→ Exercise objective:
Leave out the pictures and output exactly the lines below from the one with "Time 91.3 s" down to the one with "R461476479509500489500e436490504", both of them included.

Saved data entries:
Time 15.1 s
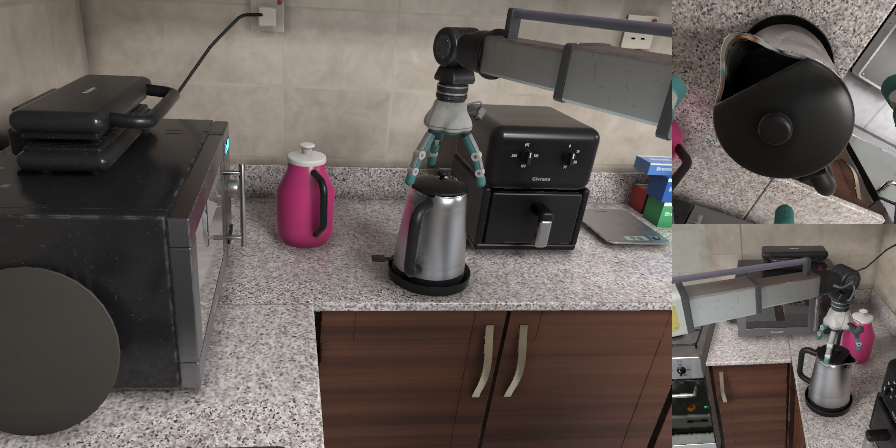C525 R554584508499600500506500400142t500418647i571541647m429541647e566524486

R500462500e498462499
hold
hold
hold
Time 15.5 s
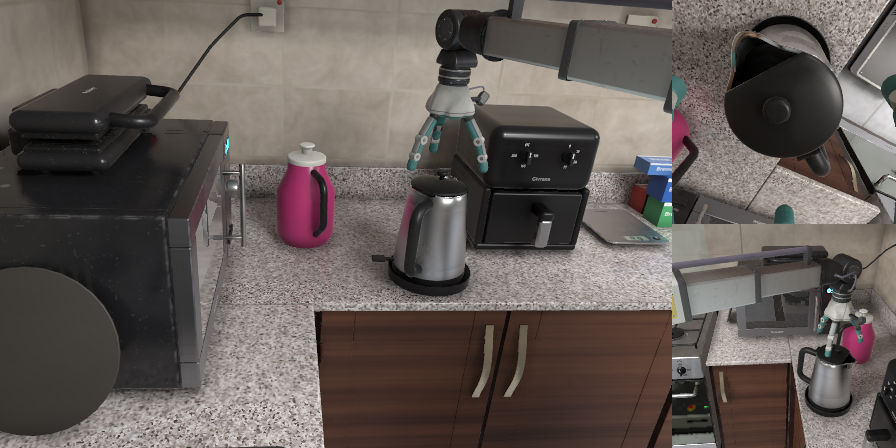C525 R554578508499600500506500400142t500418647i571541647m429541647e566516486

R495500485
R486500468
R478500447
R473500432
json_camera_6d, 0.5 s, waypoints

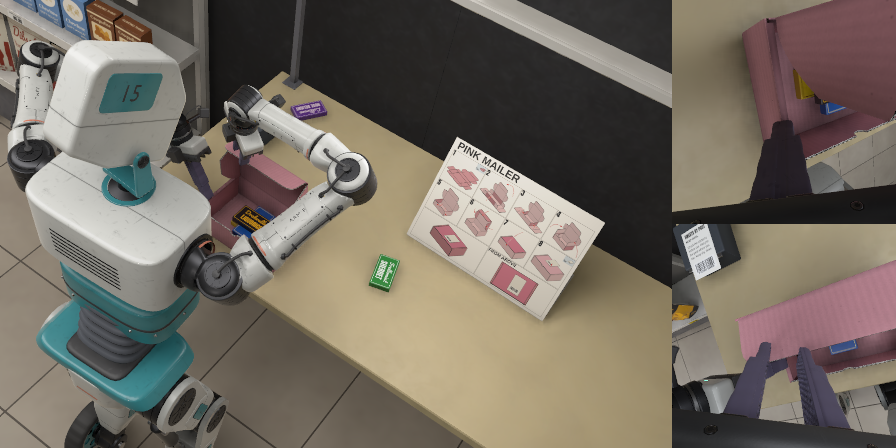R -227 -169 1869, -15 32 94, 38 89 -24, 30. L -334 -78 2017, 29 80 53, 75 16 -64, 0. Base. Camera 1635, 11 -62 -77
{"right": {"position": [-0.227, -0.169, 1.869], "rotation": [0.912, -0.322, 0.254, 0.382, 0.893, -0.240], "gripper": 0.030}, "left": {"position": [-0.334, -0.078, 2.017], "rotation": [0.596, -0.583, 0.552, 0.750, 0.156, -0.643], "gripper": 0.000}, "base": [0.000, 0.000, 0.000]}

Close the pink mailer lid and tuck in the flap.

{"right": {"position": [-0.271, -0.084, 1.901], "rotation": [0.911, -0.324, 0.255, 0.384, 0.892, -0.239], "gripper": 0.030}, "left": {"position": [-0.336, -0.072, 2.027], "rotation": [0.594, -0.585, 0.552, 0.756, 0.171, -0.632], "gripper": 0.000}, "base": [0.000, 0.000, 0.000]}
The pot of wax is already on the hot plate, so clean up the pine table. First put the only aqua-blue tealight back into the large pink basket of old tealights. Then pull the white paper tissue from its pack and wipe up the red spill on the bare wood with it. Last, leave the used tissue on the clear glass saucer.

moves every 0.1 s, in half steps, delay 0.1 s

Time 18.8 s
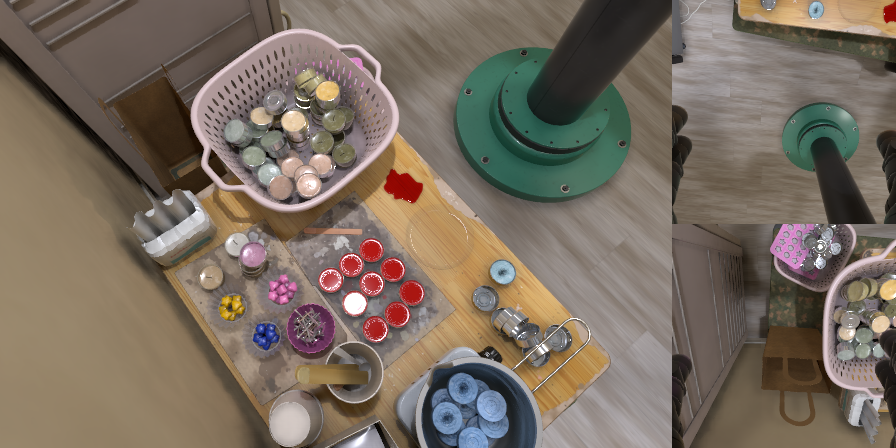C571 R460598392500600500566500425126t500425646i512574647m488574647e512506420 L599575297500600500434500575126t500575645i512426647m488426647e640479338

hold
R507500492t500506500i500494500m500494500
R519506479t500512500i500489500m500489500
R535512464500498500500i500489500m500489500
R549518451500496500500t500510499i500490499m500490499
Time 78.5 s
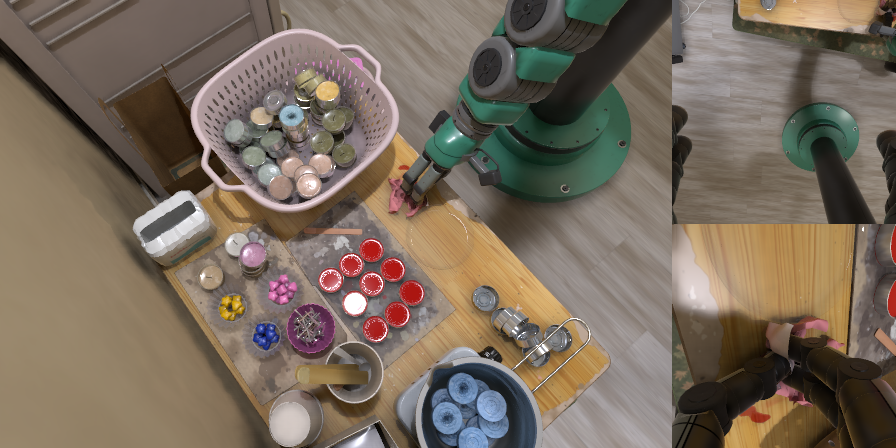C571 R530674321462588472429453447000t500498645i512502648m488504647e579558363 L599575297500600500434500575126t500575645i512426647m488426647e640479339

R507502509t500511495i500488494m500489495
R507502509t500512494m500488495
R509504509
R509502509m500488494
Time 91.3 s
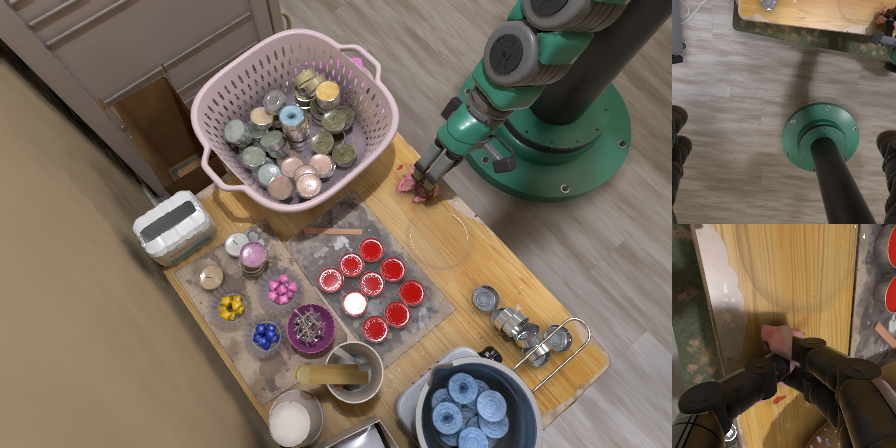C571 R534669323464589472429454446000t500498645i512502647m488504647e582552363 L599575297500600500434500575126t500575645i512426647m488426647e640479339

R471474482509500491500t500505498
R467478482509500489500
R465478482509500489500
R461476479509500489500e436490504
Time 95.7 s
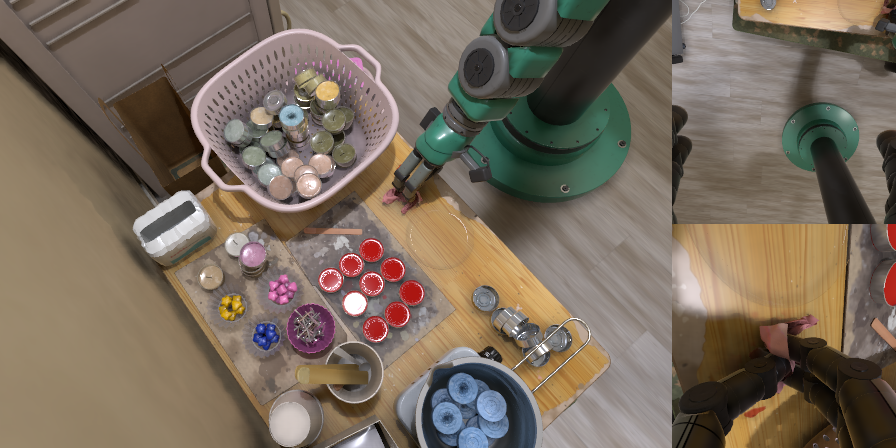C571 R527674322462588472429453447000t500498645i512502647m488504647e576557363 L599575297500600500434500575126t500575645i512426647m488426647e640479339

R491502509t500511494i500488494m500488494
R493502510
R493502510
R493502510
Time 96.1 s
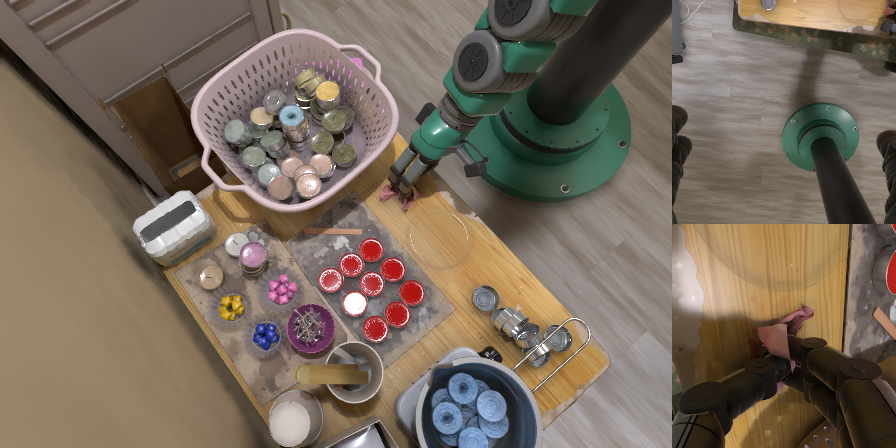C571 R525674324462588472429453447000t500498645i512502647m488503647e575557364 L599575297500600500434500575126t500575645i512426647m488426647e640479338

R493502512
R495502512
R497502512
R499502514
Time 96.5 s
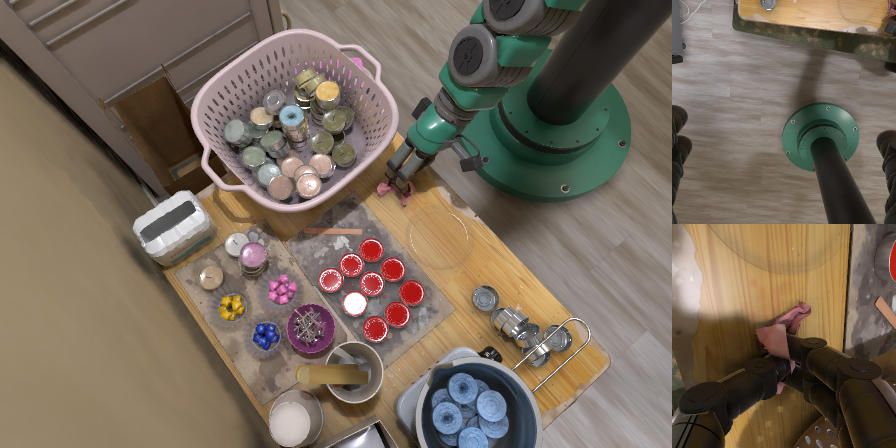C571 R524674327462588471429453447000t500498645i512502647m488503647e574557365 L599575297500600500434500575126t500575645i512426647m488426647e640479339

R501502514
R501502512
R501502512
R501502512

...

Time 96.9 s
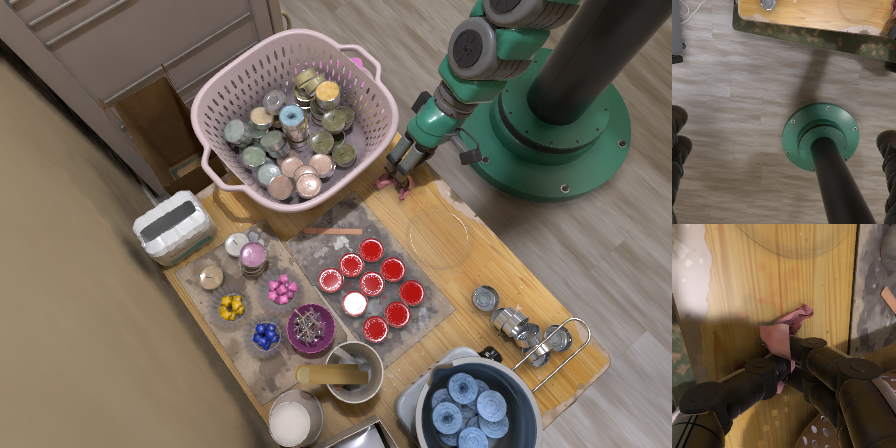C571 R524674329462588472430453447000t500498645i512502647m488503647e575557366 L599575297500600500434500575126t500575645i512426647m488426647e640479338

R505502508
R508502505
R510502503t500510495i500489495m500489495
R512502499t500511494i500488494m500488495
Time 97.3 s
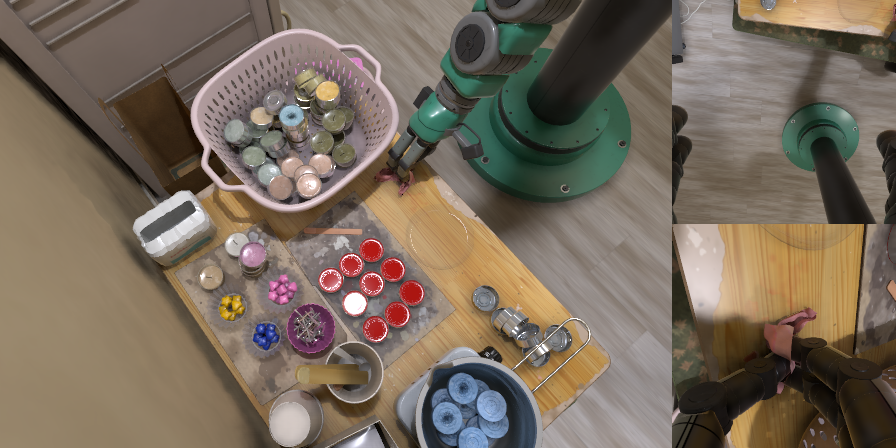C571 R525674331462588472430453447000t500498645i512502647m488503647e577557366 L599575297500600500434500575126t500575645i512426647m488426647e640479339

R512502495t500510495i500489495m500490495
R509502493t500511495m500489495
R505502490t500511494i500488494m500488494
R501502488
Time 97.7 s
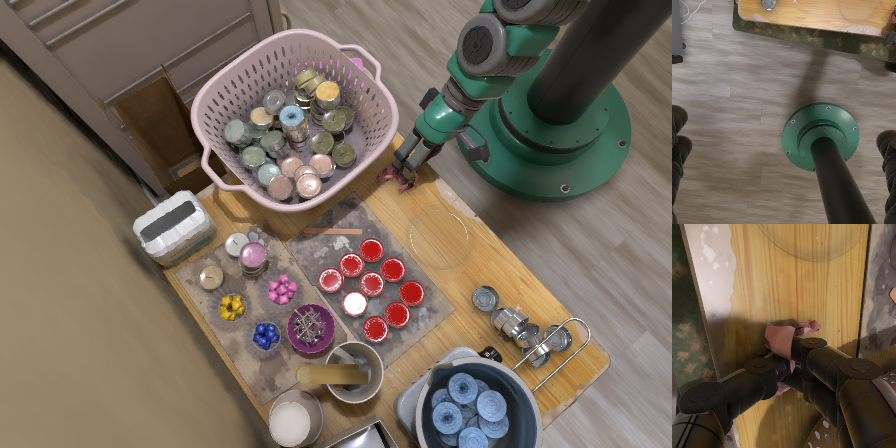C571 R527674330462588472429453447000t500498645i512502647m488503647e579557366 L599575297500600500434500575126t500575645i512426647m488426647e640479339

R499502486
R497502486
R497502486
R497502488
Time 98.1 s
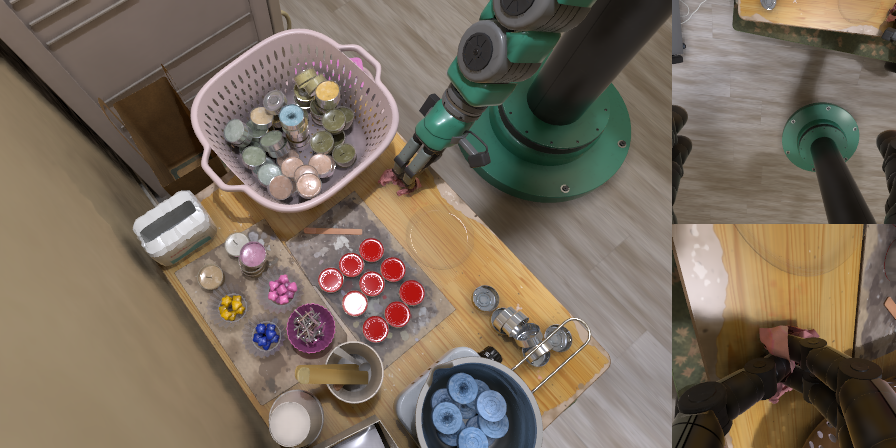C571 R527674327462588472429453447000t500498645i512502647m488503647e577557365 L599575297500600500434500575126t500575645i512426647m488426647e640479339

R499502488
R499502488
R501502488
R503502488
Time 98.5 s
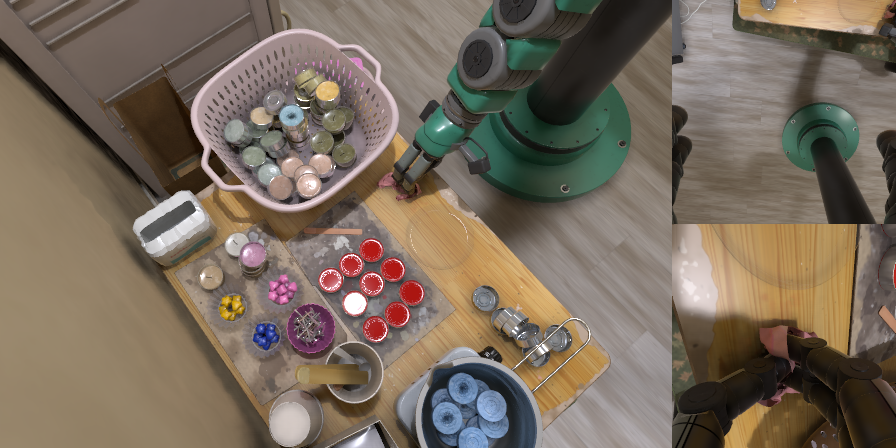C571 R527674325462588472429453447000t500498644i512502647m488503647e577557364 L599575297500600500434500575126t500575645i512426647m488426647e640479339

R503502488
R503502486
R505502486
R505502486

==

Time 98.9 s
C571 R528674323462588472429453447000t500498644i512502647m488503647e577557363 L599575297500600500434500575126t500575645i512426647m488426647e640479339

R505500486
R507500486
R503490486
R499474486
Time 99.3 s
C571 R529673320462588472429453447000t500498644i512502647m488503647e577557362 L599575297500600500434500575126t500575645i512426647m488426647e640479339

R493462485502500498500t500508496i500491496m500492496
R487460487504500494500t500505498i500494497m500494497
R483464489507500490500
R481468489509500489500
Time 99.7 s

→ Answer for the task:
Time 91.3 s
C571 R534669323464589472429454446000t500498645i512502647m488504647e582552363 L599575297500600500434500575126t500575645i512426647m488426647e640479339

R471474482509500491500t500505498
R467478482509500489500
R465478482509500489500
R461476479509500489500e436490504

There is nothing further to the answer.